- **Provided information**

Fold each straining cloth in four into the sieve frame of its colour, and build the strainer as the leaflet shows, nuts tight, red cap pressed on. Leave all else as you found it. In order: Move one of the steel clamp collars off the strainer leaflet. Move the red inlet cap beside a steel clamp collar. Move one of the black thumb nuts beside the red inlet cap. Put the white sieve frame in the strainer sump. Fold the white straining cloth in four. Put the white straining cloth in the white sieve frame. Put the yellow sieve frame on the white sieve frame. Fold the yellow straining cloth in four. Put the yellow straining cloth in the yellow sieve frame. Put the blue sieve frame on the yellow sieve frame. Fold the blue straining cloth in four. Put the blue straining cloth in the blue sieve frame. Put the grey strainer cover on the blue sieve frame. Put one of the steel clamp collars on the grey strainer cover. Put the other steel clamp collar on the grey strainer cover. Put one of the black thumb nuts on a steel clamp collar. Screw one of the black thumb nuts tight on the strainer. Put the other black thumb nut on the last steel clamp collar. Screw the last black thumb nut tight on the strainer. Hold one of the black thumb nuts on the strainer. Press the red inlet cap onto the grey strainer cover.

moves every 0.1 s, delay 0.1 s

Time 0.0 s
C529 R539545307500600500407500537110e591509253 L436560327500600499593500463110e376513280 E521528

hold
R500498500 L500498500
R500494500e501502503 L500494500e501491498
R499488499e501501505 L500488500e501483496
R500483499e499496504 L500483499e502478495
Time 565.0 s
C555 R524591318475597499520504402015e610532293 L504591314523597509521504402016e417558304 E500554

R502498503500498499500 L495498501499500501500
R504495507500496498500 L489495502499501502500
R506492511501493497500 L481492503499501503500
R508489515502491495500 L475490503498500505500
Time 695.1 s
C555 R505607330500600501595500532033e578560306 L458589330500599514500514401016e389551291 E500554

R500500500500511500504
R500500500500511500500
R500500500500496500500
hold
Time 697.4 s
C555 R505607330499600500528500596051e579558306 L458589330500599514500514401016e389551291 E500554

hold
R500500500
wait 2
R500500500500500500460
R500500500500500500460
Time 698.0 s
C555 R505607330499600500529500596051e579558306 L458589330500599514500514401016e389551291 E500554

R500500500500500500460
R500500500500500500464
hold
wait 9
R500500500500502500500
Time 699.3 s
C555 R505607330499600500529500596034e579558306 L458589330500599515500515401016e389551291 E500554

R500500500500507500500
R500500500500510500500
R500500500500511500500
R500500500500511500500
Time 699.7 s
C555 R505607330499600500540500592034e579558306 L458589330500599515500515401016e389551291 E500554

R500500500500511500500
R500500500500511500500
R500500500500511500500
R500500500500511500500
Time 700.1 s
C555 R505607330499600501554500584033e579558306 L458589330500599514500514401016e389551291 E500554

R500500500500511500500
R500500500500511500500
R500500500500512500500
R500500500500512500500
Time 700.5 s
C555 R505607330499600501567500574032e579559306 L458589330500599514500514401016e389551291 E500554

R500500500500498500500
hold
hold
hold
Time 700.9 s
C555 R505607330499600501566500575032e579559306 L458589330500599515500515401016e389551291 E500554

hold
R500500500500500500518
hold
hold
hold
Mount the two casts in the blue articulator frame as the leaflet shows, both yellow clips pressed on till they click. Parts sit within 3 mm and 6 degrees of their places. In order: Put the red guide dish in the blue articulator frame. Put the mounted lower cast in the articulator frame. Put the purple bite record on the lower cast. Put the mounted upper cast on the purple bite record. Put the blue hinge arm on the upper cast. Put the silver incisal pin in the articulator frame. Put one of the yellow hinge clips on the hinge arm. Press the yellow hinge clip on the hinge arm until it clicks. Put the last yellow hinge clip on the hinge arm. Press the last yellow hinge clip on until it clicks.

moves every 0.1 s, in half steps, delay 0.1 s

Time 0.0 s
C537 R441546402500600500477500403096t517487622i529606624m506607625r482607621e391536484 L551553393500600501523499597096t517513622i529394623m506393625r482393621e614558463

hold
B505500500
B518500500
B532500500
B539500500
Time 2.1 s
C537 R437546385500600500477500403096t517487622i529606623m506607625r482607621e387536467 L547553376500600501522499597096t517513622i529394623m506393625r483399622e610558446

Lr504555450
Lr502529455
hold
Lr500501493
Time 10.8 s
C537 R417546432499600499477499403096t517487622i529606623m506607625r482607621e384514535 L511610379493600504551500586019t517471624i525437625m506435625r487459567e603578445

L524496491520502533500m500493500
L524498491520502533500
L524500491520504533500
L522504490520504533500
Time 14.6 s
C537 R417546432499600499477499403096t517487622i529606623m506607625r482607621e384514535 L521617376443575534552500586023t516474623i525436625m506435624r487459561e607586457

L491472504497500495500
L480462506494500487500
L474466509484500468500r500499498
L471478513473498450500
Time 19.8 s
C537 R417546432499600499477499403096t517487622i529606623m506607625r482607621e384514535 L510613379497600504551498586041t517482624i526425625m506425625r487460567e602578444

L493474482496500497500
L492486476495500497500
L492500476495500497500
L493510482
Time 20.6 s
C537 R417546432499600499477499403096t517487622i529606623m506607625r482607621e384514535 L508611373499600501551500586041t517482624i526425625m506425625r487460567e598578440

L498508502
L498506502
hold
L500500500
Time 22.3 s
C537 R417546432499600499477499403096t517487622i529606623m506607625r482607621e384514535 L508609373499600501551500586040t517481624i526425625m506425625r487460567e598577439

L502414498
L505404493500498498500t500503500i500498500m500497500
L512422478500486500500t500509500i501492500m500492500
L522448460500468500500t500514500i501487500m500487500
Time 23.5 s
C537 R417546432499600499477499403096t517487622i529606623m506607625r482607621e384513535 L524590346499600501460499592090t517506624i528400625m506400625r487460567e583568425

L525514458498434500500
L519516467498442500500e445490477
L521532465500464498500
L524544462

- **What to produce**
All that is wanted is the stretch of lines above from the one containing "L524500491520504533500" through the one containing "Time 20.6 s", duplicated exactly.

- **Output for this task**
L524500491520504533500
L522504490520504533500
Time 14.6 s
C537 R417546432499600499477499403096t517487622i529606623m506607625r482607621e384514535 L521617376443575534552500586023t516474623i525436625m506435624r487459561e607586457

L491472504497500495500
L480462506494500487500
L474466509484500468500r500499498
L471478513473498450500
Time 19.8 s
C537 R417546432499600499477499403096t517487622i529606623m506607625r482607621e384514535 L510613379497600504551498586041t517482624i526425625m506425625r487460567e602578444

L493474482496500497500
L492486476495500497500
L492500476495500497500
L493510482
Time 20.6 s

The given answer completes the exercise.